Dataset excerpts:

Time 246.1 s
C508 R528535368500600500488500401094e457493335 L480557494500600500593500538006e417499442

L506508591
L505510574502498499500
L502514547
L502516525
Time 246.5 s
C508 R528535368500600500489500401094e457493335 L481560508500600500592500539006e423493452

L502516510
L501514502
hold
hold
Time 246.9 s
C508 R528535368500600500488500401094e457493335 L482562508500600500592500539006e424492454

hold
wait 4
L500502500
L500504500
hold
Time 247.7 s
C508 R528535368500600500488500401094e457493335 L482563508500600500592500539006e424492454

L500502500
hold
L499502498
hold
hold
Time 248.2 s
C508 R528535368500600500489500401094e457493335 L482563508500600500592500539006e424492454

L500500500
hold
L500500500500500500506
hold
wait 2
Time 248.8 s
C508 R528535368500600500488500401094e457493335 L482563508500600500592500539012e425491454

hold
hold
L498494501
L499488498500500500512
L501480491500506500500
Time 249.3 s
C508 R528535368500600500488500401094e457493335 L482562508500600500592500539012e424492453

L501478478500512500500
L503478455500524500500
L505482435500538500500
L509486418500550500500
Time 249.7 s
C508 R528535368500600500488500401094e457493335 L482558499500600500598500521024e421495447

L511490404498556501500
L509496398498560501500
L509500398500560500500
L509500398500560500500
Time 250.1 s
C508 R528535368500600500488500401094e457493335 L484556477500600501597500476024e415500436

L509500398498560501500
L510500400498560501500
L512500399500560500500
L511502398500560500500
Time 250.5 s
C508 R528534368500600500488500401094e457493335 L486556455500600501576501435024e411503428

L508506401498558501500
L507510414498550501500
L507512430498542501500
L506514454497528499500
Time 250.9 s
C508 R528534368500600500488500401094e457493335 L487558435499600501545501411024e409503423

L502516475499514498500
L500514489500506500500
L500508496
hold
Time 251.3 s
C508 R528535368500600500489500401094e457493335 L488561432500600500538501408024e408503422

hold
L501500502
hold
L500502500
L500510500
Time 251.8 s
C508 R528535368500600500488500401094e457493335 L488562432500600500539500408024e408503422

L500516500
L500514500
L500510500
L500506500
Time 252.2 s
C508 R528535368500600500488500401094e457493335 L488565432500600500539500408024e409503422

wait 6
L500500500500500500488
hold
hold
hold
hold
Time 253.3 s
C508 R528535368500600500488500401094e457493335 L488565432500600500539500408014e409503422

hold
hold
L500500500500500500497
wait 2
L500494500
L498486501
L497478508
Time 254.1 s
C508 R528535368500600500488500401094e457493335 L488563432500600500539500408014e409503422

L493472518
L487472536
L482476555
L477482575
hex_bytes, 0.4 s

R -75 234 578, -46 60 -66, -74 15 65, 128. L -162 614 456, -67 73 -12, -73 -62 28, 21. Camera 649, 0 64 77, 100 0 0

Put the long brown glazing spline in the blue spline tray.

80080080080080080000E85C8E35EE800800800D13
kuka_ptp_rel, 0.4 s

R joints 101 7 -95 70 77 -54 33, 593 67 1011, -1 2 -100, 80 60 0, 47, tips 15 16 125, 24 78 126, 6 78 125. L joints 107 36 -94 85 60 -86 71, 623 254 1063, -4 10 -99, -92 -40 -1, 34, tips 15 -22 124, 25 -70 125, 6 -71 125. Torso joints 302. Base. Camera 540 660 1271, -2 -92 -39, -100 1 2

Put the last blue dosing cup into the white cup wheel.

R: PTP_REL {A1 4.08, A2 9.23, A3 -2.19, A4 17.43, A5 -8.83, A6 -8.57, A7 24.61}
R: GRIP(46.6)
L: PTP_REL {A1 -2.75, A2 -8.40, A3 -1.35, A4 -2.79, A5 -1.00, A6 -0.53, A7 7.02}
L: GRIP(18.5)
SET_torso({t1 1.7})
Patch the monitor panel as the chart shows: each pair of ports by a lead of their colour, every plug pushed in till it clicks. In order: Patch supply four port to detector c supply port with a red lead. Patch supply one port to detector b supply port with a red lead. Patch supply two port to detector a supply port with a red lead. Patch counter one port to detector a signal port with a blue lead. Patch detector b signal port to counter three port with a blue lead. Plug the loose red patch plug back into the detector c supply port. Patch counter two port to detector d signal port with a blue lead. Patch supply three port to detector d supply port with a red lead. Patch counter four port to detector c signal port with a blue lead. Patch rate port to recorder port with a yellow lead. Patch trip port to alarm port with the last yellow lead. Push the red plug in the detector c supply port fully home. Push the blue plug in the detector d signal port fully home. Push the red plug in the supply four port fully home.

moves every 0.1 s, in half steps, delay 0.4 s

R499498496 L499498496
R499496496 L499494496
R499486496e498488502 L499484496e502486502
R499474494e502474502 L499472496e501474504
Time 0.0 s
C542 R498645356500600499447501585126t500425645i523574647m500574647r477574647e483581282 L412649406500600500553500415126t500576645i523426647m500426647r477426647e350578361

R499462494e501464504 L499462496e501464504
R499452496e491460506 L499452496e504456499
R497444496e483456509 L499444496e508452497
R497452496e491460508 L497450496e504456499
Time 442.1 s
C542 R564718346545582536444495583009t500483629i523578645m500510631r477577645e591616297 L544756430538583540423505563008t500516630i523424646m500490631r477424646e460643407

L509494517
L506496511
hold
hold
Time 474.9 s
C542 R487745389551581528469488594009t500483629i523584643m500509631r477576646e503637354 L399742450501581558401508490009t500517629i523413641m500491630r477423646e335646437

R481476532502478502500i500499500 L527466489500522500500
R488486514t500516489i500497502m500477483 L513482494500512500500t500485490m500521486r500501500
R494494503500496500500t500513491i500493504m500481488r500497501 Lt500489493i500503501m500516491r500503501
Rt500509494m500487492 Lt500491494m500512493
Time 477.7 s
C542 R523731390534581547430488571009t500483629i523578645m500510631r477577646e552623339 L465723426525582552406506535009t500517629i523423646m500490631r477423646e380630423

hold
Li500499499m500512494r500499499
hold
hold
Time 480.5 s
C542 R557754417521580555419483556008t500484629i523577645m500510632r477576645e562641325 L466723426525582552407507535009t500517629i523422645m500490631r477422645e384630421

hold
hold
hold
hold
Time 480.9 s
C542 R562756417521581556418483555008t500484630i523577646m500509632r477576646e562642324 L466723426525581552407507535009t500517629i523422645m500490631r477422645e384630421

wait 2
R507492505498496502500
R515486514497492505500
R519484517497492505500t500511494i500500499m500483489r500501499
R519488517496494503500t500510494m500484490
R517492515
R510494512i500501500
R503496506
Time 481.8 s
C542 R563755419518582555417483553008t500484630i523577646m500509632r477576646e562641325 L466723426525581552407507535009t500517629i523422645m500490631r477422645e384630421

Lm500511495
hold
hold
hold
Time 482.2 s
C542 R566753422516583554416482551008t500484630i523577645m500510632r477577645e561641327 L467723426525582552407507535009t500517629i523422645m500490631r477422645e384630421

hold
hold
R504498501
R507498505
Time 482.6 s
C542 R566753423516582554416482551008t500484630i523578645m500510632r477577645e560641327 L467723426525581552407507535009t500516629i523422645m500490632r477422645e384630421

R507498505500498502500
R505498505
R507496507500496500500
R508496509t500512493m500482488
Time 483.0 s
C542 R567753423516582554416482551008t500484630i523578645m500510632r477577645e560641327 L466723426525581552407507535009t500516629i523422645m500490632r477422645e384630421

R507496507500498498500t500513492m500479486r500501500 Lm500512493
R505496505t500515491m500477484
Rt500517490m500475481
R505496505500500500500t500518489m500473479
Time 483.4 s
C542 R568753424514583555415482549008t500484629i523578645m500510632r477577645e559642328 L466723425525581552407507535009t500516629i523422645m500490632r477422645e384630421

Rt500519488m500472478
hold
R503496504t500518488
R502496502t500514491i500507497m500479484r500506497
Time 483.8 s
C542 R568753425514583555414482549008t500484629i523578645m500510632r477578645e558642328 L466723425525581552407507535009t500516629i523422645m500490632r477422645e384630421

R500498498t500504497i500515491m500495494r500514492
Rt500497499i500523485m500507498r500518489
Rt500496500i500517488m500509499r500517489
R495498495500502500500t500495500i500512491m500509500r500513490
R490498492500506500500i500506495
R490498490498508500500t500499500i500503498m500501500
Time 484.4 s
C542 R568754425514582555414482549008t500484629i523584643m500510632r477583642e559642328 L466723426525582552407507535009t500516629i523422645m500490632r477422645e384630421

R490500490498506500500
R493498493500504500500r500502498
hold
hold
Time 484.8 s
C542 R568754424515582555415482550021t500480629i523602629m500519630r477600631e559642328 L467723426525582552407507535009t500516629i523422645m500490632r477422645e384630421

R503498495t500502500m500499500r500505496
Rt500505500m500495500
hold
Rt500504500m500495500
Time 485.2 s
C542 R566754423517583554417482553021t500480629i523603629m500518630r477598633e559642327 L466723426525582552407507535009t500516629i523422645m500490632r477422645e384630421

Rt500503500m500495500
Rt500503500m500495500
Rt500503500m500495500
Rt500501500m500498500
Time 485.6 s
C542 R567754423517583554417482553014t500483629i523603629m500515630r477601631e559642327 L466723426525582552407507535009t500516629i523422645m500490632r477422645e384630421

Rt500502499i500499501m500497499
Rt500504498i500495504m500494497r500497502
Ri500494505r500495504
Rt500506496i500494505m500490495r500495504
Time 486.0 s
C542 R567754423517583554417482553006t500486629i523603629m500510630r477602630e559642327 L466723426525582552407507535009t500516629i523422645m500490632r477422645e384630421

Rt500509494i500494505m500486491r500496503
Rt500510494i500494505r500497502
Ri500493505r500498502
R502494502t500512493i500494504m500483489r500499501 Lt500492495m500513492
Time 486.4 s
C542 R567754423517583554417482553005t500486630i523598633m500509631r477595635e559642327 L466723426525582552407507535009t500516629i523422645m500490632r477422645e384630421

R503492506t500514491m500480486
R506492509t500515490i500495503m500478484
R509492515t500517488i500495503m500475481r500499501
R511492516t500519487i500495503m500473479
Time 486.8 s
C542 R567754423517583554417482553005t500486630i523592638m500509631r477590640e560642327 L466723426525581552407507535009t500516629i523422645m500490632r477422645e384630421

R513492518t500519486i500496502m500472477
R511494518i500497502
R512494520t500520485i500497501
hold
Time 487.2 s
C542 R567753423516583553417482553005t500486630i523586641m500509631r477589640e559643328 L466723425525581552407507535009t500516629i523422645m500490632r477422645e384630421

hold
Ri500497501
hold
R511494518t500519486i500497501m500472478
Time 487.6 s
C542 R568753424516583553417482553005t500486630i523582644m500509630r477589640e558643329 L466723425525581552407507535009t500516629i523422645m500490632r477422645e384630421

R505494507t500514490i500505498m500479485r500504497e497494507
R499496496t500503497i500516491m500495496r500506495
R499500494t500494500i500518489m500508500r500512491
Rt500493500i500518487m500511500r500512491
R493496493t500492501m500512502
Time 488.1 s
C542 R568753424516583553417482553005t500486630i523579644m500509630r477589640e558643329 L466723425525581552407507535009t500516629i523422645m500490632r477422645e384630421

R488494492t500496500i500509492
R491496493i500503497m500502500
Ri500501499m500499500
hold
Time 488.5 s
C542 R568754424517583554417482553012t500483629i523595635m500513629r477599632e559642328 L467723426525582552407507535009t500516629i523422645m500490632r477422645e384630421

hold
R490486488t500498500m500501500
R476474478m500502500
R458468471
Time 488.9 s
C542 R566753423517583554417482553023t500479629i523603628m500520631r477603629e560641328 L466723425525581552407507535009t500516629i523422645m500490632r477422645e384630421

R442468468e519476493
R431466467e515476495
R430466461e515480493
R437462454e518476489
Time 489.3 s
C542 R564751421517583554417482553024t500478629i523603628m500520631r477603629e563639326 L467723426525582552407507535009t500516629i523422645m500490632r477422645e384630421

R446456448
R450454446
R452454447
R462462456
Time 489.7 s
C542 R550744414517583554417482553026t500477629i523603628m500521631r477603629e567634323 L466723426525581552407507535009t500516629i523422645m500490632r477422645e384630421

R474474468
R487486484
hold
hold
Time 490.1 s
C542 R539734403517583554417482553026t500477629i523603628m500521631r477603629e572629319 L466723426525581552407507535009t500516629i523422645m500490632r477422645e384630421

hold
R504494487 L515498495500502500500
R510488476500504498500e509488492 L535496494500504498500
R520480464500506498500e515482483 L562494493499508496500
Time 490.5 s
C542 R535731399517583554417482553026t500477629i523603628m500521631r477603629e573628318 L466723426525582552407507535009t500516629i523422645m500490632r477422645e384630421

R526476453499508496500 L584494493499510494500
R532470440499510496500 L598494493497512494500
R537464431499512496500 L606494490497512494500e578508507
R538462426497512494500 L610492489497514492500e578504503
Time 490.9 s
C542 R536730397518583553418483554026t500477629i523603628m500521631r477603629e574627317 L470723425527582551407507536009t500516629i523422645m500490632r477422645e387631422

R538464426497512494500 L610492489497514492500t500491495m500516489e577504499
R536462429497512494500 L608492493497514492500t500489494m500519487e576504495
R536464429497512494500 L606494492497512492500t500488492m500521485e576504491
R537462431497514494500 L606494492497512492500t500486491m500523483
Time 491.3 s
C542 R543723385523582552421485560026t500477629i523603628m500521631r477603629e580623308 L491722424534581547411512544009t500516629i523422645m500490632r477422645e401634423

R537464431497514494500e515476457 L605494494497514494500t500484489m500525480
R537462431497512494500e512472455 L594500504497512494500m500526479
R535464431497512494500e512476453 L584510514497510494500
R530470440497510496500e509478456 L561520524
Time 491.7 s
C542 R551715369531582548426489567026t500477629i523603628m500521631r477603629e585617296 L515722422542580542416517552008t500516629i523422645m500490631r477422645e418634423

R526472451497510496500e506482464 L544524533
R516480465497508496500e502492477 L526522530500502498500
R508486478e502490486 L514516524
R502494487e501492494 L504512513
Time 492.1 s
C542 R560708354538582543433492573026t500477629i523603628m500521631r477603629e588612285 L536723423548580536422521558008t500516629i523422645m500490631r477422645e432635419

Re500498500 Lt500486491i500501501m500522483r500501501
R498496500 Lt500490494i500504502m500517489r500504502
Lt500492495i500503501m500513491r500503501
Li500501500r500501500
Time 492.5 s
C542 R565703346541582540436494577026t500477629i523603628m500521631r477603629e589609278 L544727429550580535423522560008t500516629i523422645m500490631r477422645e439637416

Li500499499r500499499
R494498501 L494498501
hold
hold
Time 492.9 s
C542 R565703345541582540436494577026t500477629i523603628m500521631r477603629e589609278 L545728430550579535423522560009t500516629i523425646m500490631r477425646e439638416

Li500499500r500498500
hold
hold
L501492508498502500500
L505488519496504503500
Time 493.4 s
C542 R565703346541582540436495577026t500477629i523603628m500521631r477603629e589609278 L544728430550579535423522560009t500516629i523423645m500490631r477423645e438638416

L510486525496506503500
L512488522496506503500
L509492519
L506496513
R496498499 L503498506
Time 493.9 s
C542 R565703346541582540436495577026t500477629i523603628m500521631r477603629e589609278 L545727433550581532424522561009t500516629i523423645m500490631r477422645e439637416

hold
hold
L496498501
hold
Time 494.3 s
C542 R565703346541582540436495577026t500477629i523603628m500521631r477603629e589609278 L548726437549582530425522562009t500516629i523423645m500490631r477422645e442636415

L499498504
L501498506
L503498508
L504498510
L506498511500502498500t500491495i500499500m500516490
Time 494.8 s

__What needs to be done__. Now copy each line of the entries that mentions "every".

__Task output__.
Patch the monitor panel as the chart shows: each pair of ports by a lead of their colour, every plug pushed in till it clicks. In order: Patch supply four port to detector c supply port with a red lead. Patch supply one port to detector b supply port with a red lead. Patch supply two port to detector a supply port with a red lead. Patch counter one port to detector a signal port with a blue lead. Patch detector b signal port to counter three port with a blue lead. Plug the loose red patch plug back into the detector c supply port. Patch counter two port to detector d signal port with a blue lead. Patch supply three port to detector d supply port with a red lead. Patch counter four port to detector c signal port with a blue lead. Patch rate port to recorder port with a yellow lead. Patch trip port to alarm port with the last yellow lead. Push the red plug in the detector c supply port fully home. Push the blue plug in the detector d signal port fully home. Push the red plug in the supply four port fully home.
moves every 0.1 s, in half steps, delay 0.4 s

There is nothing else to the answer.